自从在圣玛丽医院见过萨姆·怀特利后,一种细微却持续的不安感始终萦绕在千织心头。
亚当·怀特利,一个正在撼动既得利益集团根基的年轻议员,他的软肋太过明显。
在政治斗争中,软肋从来不只是弱点,更是对手最可能攻击的靶心。
三天后的午后,千织敲响了怀特利宅的门。
这是一栋位于肯辛顿区的老式联排别墅,外观朴素但整洁,与周围那些奢华宅邸相比显得格外低调。

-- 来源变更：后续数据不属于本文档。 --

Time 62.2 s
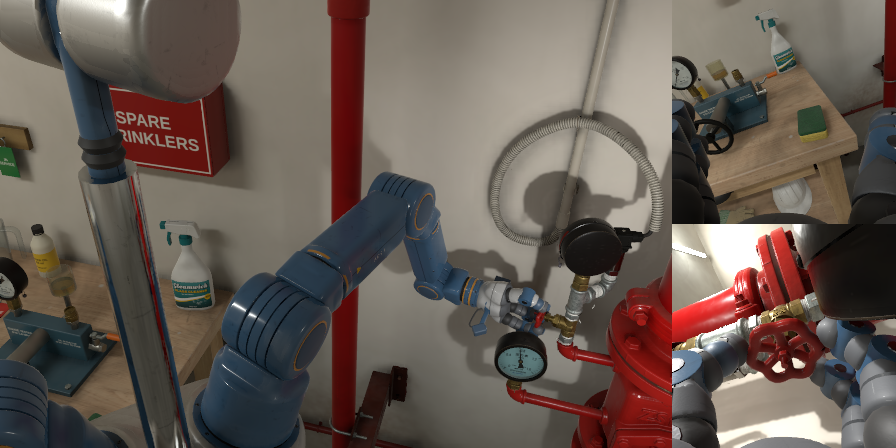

开门的是位面容慈祥的女仆,在确认千织的身份后,恭敬地将他引至客厅。
几分钟后,轮椅的轻响从走廊传来,萨姆被女仆推了出来。
“坎特米尔医生!”
萨姆的眼睛亮了起来,那种属于孩子的、纯粹的光。
千织走到他面前蹲下:
“情况怎么样?”
“吃过药之后好多了。”
萨姆乖乖的点头。
“这个给你。”
千织把一个柔软的织物放进了人的手里。
那是一个约莫二十厘米高的布偶,虽然针脚能看出是手工缝制,甚至有些地方略显笨拙,但从色和眼睛的颜色来看,明显是按照萨姆的形象制作的。

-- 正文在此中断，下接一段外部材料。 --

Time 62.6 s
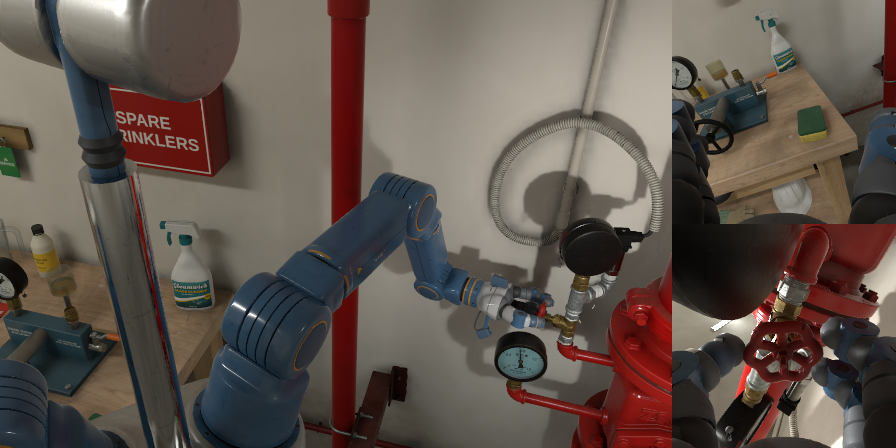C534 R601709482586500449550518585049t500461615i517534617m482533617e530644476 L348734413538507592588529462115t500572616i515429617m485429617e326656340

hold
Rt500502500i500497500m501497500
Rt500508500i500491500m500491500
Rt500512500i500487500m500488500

萨姆小心翼翼地接过玩偶,手指轻轻抚摸它的脸庞,眼睛里漾开真实的喜悦:
“好可爱……谢谢您,坎特米尔医生,我很喜欢。”
千织看着他,青绿色的眼眸温和。
他伸出手,轻轻揉了揉萨姆柔软的金。
“哥哥呢?今天也不在家吗?”
萨姆的表情暗了暗:
“哥哥今天说是有重要的约谈。他已经连续三天只睡三四个小时了。”
他低头摆弄着玩偶的手指,
“报纸上好多人抨击他,说他的法案会‘毁掉这个国家’。恐吓信还是一堆一堆地往家里寄……”
他顿了顿,声音更轻了:
“马库斯叔叔说,上周哥哥从议会回家,差点被别人刺杀。”
“我其实只要哥哥陪在身边就够了。”
千织垂眸,握住人的手。
“……但是萨姆理解哥哥,对吗?”
他轻声问。
萨姆抬起头,认真的点了点:
“嗯!哥哥是为了让更多人能过得好。让那些像我一样生病的孩子能看上医生,让穷人家的孩子也能吃饱饭,去上学,哥哥是国家的英雄!”
千织看着他,嘴角缓缓勾起一个极浅、却真实的弧度。
那个笑容很轻,像初春融化的第一缕冰,让那张总是过分沉静的脸瞬间生动起来。
“是,”
他说,声音很轻,却带着某种力量,
“是国家的英雄。”
无论是亚当·怀特利,还是他家那些奋不顾身的笨蛋。
那些在黑暗中、在光明中,试图从不同方向将这个国家拉出泥沼的人,都是。